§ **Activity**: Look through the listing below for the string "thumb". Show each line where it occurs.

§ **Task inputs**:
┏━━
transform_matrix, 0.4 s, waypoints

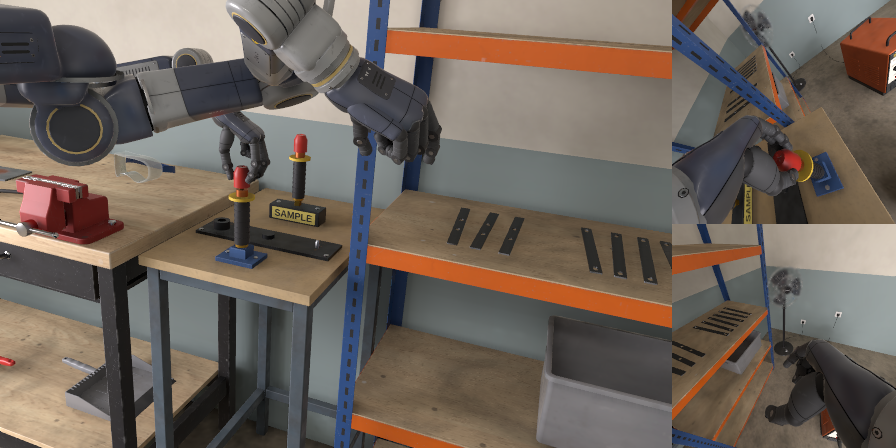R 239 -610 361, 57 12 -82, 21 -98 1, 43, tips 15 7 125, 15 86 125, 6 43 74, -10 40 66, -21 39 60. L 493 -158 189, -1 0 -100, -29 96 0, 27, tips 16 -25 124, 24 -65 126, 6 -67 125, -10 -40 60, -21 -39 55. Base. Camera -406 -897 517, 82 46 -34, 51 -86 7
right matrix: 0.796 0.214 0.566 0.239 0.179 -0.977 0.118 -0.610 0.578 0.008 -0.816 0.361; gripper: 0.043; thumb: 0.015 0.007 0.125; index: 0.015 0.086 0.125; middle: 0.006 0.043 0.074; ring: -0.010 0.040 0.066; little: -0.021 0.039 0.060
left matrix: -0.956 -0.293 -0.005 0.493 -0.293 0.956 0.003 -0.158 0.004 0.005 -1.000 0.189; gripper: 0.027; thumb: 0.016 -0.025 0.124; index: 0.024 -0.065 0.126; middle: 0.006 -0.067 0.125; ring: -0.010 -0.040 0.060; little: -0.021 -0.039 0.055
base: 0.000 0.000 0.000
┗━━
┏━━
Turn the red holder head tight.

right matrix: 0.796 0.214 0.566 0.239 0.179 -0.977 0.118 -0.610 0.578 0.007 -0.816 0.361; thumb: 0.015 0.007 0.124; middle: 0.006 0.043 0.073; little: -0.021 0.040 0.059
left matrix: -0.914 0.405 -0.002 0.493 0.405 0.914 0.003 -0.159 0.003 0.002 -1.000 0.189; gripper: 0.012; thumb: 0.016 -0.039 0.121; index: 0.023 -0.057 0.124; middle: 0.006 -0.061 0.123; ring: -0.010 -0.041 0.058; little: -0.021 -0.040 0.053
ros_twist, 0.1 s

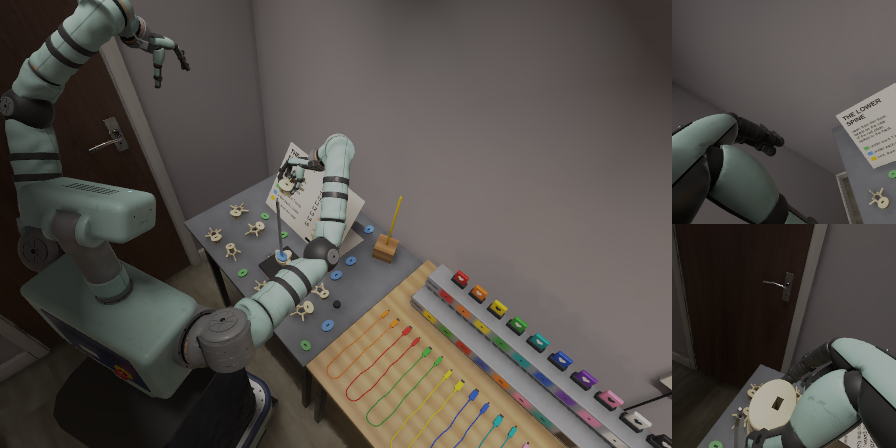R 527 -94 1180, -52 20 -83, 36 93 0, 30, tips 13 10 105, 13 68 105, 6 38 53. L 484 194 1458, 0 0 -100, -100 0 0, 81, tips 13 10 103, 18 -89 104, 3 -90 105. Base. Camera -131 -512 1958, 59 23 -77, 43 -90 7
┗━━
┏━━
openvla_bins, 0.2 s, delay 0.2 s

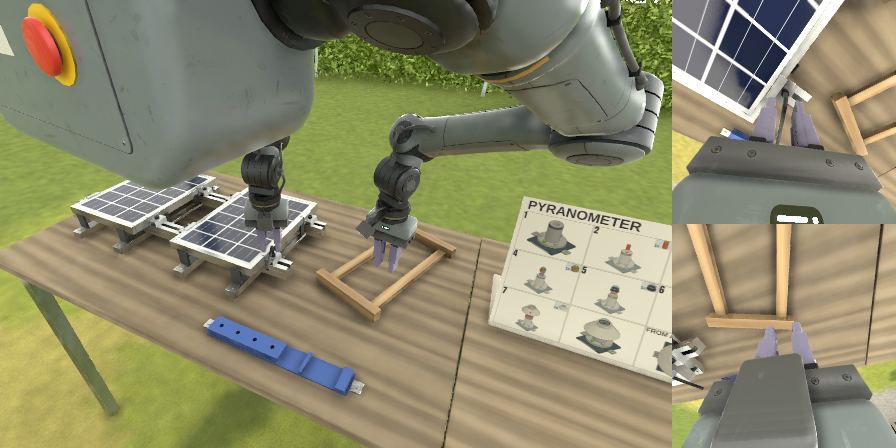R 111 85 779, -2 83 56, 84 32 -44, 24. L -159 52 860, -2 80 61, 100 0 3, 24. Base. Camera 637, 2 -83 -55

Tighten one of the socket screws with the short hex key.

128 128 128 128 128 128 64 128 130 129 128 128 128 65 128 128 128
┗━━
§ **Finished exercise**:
right matrix: 0.796 0.214 0.566 0.239 0.179 -0.977 0.118 -0.610 0.578 0.008 -0.816 0.361; gripper: 0.043; thumb: 0.015 0.007 0.125; index: 0.015 0.086 0.125; middle: 0.006 0.043 0.074; ring: -0.010 0.040 0.066; little: -0.021 0.039 0.060
left matrix: -0.956 -0.293 -0.005 0.493 -0.293 0.956 0.003 -0.158 0.004 0.005 -1.000 0.189; gripper: 0.027; thumb: 0.016 -0.025 0.124; index: 0.024 -0.065 0.126; middle: 0.006 -0.067 0.125; ring: -0.010 -0.040 0.060; little: -0.021 -0.039 0.055
right matrix: 0.796 0.214 0.566 0.239 0.179 -0.977 0.118 -0.610 0.578 0.007 -0.816 0.361; thumb: 0.015 0.007 0.124; middle: 0.006 0.043 0.073; little: -0.021 0.040 0.059
left matrix: -0.914 0.405 -0.002 0.493 0.405 0.914 0.003 -0.159 0.003 0.002 -1.000 0.189; gripper: 0.012; thumb: 0.016 -0.039 0.121; index: 0.023 -0.057 0.124; middle: 0.006 -0.061 0.123; ring: -0.010 -0.041 0.058; little: -0.021 -0.040 0.053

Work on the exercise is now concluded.